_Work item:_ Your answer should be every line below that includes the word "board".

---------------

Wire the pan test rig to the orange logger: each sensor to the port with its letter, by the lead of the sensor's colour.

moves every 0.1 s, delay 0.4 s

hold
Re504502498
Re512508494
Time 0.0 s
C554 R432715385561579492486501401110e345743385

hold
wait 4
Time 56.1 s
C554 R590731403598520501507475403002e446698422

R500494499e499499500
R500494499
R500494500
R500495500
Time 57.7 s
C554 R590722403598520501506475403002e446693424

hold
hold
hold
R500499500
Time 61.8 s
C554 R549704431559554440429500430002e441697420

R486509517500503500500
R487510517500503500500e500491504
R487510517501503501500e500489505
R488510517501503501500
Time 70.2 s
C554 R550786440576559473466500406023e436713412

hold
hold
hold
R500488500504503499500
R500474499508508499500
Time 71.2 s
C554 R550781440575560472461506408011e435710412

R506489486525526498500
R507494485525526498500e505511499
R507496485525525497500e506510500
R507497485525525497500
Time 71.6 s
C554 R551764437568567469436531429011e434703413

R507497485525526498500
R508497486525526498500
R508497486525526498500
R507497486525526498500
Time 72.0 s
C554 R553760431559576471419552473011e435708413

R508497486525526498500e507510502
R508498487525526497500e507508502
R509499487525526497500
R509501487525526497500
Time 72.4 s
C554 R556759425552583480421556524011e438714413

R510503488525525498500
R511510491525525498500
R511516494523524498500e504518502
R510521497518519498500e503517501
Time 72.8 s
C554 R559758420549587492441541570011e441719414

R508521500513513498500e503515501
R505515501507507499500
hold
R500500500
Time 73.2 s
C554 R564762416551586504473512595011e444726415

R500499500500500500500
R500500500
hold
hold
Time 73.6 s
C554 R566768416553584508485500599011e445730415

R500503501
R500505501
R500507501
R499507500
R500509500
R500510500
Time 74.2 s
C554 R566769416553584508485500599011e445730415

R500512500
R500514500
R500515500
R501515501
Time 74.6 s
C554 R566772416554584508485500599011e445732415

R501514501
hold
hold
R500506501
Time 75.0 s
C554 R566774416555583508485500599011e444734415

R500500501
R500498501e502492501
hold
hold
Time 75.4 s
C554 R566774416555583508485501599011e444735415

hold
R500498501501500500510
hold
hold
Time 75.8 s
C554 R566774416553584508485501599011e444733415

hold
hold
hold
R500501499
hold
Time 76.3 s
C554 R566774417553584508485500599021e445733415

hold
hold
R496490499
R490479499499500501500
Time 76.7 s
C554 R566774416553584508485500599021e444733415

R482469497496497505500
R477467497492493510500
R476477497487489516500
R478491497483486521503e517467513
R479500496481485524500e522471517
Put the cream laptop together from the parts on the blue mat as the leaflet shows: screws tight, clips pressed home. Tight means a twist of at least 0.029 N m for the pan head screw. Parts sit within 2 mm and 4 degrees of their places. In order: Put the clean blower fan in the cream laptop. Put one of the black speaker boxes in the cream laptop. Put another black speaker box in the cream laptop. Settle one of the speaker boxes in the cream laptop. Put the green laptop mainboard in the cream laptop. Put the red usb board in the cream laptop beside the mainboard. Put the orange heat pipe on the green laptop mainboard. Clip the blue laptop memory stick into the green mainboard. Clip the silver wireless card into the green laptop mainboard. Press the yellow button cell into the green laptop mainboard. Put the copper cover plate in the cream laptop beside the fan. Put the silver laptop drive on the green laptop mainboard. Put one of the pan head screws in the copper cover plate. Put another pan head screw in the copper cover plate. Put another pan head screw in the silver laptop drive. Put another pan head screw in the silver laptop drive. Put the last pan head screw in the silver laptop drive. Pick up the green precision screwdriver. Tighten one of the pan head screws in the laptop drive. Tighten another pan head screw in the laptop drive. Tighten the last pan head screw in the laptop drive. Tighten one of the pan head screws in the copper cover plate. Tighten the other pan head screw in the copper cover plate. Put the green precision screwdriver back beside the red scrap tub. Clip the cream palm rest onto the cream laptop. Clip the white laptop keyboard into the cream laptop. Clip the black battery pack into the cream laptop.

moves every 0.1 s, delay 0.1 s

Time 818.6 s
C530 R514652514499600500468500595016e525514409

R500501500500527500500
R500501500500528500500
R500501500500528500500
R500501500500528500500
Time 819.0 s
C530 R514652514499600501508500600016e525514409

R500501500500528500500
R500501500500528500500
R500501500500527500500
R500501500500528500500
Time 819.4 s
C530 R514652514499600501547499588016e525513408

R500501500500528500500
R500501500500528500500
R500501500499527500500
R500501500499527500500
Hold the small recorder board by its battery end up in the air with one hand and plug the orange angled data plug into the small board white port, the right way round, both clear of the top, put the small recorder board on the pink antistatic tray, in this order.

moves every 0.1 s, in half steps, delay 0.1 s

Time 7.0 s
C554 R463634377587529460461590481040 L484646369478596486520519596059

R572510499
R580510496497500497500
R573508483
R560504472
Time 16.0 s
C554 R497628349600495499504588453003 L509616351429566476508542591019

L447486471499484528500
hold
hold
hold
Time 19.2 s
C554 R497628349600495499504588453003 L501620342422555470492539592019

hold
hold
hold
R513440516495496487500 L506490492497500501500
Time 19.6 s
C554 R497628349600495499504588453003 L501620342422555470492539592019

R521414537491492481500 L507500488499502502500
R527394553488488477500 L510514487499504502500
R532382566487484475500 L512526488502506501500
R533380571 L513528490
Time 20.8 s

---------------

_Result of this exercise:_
Put the cream laptop together from the parts on the blue mat as the leaflet shows: screws tight, clips pressed home. Tight means a twist of at least 0.029 N m for the pan head screw. Parts sit within 2 mm and 4 degrees of their places. In order: Put the clean blower fan in the cream laptop. Put one of the black speaker boxes in the cream laptop. Put another black speaker box in the cream laptop. Settle one of the speaker boxes in the cream laptop. Put the green laptop mainboard in the cream laptop. Put the red usb board in the cream laptop beside the mainboard. Put the orange heat pipe on the green laptop mainboard. Clip the blue laptop memory stick into the green mainboard. Clip the silver wireless card into the green laptop mainboard. Press the yellow button cell into the green laptop mainboard. Put the copper cover plate in the cream laptop beside the fan. Put the silver laptop drive on the green laptop mainboard. Put one of the pan head screws in the copper cover plate. Put another pan head screw in the copper cover plate. Put another pan head screw in the silver laptop drive. Put another pan head screw in the silver laptop drive. Put the last pan head screw in the silver laptop drive. Pick up the green precision screwdriver. Tighten one of the pan head screws in the laptop drive. Tighten another pan head screw in the laptop drive. Tighten the last pan head screw in the laptop drive. Tighten one of the pan head screws in the copper cover plate. Tighten the other pan head screw in the copper cover plate. Put the green precision screwdriver back beside the red scrap tub. Clip the cream palm rest onto the cream laptop. Clip the white laptop keyboard into the cream laptop. Clip the black battery pack into the cream laptop.
Hold the small recorder board by its battery end up in the air with one hand and plug the orange angled data plug into the small board white port, the right way round, both clear of the top, put the small recorder board on the pink antistatic tray, in this order.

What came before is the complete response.